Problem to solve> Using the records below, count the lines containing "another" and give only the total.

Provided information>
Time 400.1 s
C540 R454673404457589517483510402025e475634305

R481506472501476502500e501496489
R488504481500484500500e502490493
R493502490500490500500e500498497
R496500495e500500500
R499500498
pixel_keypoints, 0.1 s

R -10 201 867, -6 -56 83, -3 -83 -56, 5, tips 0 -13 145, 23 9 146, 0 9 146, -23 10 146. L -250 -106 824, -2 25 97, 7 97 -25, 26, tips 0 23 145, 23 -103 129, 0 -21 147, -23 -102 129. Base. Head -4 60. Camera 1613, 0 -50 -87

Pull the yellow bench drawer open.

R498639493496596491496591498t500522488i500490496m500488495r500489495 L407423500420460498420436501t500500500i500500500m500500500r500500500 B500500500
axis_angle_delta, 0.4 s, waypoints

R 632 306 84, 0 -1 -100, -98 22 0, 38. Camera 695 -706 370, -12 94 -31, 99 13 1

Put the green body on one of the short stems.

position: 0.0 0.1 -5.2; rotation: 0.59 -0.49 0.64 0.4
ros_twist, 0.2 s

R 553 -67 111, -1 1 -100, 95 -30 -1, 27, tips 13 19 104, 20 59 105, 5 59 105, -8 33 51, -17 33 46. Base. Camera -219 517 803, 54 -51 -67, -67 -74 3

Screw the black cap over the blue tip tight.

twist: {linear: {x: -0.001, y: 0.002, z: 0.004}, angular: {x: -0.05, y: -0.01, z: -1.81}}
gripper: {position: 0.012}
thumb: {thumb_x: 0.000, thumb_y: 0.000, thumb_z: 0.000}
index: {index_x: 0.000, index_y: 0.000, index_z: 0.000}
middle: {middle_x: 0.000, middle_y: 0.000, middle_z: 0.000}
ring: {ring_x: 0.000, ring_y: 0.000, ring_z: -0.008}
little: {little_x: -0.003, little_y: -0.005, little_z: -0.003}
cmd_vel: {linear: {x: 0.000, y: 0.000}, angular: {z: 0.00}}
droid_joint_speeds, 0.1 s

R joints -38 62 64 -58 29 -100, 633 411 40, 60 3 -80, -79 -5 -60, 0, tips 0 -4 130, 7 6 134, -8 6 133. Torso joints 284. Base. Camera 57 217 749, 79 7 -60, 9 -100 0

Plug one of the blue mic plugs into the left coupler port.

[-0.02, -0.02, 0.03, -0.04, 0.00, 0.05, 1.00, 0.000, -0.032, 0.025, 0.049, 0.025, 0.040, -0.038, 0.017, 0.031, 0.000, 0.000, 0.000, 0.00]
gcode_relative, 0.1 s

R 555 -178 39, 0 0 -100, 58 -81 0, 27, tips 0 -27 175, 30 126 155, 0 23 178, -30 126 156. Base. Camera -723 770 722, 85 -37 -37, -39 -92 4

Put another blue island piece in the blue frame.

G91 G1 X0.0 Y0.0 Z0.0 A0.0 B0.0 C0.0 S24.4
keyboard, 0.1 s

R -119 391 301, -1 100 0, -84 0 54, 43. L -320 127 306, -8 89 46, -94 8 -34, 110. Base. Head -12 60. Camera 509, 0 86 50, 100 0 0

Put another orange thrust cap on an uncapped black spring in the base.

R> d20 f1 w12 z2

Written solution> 2